Aitor García

Personal information
- Full name: Aitor García Flores
- Date of birth: 25 March 1994 (age 32)
- Place of birth: Gibraleón, Spain
- Height: 1.73 m (5 ft 8 in)
- Position: Winger

Team information
- Current team: Recreativo
- Number: 17

Youth career
- Recreativo

Senior career*
- Years: Team / Apps / (Gls)
- 2011–2013: Recreativo B / 26 / (9)
- 2012–2014: Recreativo / 6 / (1)
- 2013: → Celta B (loan) / 12 / (2)
- 2013–2014: → Celta B (loan) / 25 / (5)
- 2014–2015: Toledo / 14 / (3)
- 2015: Almería B / 9 / (0)
- 2015–2016: Mérida / 28 / (6)
- 2016–2019: Cádiz / 47 / (5)
- 2018–2019: → Rayo Majadahonda (loan) / 22 / (4)
- 2019: → Sporting Gijón (loan) / 11 / (1)
- 2019–2023: Sporting Gijón / 145 / (21)
- 2023–2024: Juárez / 45 / (9)
- 2025: Al-Khor / 9 / (0)
- 2025–2026: Atromitos / 11 / (0)
- 2026–: Recreativo / 11 / (4)

= Aitor García =

Spanish footballer

Aitor García Flores (born 25 March 1994) is a Spanish footballer who plays as a winger and attacking midfielder for Segunda Federación club Recreativo.

==Club career==
Born in Gibraleón, Province of Huelva, García started playing as a senior with the reserve side in Tercera División, in 2011. On 28 January of the following year he made his debut with the Andalusians' first team, coming on as a substitute for Javi Álamo in the 79th minute of an away game against Real Murcia and scoring the last goal of the Segunda División match (3–0).

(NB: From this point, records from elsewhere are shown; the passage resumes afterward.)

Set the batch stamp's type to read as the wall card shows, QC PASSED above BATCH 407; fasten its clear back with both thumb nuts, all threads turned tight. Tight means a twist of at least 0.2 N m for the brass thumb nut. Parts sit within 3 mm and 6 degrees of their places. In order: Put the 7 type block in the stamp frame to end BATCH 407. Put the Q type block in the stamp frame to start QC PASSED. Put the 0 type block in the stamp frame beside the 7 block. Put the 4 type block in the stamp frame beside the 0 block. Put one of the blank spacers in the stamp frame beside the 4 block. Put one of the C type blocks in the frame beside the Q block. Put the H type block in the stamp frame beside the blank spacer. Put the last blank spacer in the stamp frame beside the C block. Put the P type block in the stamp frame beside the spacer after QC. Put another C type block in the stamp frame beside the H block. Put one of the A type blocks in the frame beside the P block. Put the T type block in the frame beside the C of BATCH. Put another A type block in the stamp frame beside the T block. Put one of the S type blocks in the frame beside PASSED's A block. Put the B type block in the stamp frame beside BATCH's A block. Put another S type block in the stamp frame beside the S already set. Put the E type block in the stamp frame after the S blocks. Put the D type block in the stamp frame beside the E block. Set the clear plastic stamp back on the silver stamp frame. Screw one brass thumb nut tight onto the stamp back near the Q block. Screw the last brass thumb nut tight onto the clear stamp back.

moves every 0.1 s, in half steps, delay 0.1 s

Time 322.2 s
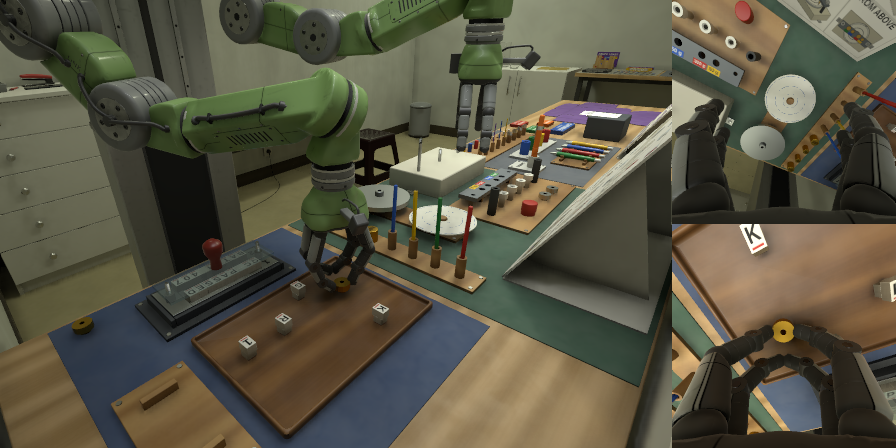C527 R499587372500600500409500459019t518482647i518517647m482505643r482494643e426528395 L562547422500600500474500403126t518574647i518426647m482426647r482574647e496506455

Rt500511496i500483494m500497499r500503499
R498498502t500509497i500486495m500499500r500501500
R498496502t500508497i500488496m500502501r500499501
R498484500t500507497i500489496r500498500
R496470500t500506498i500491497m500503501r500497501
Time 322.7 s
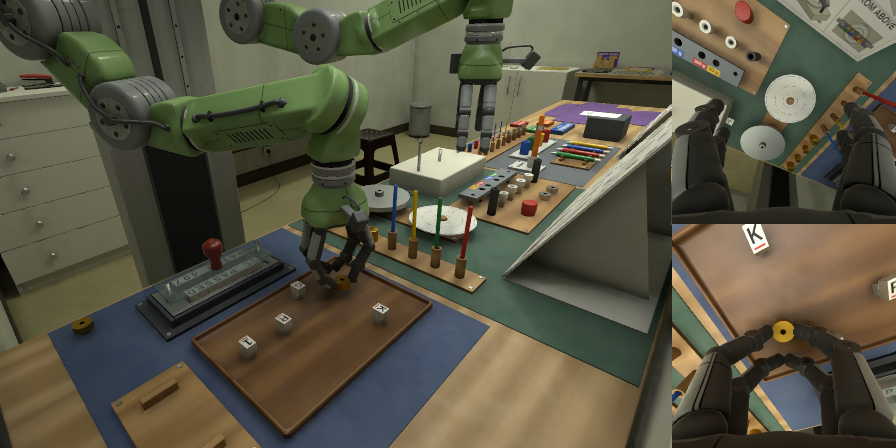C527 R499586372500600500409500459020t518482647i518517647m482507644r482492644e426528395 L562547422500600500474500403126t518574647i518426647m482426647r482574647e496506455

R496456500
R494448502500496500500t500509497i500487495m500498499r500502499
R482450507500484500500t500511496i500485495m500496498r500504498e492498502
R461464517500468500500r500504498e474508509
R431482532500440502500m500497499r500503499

On 20 June 2012 García signed a new four-year contract with the Andalusians, and was loaned to Celta de Vigo B in January 2013, with the deal being renewed in July. On 14 August 2014 he rescinded his link with Recre, and joined Segunda División B's CD Toledo six days later.

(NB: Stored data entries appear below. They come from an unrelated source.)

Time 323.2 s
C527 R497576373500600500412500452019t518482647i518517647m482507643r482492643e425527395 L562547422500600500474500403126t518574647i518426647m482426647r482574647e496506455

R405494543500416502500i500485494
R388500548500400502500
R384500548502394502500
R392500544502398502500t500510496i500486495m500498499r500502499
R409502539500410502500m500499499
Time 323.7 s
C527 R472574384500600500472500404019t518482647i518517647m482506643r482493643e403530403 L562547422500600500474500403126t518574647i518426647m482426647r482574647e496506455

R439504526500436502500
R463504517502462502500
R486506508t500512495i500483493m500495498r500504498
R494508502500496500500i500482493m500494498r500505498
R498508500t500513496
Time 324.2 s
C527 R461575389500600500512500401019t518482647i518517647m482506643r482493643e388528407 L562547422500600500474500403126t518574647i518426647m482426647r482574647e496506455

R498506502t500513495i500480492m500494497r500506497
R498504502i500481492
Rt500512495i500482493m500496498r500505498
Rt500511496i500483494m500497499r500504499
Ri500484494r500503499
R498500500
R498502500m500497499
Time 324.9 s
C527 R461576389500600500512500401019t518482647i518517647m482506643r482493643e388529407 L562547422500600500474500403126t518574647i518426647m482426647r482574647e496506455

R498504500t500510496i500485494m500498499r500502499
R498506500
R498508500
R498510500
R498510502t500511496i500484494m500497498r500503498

On 25 January 2015, García signed a three-year deal with fellow league club UD Almería B. On 5 August he rescinded his contract, and moved to Mérida AD just hours later.

On 14 July 2016, after scoring a career-best six goals during the campaign, García signed a three-year contract with Cádiz CF in the second tier. On 20 July of the following year, he extended his contract until 2020.

On 6 August 2018, García was loaned to fellow second division side CF Rayo Majadahonda, for one year. The following 31 January, he moved to Sporting de Gijón in the same category, also in a temporary deal.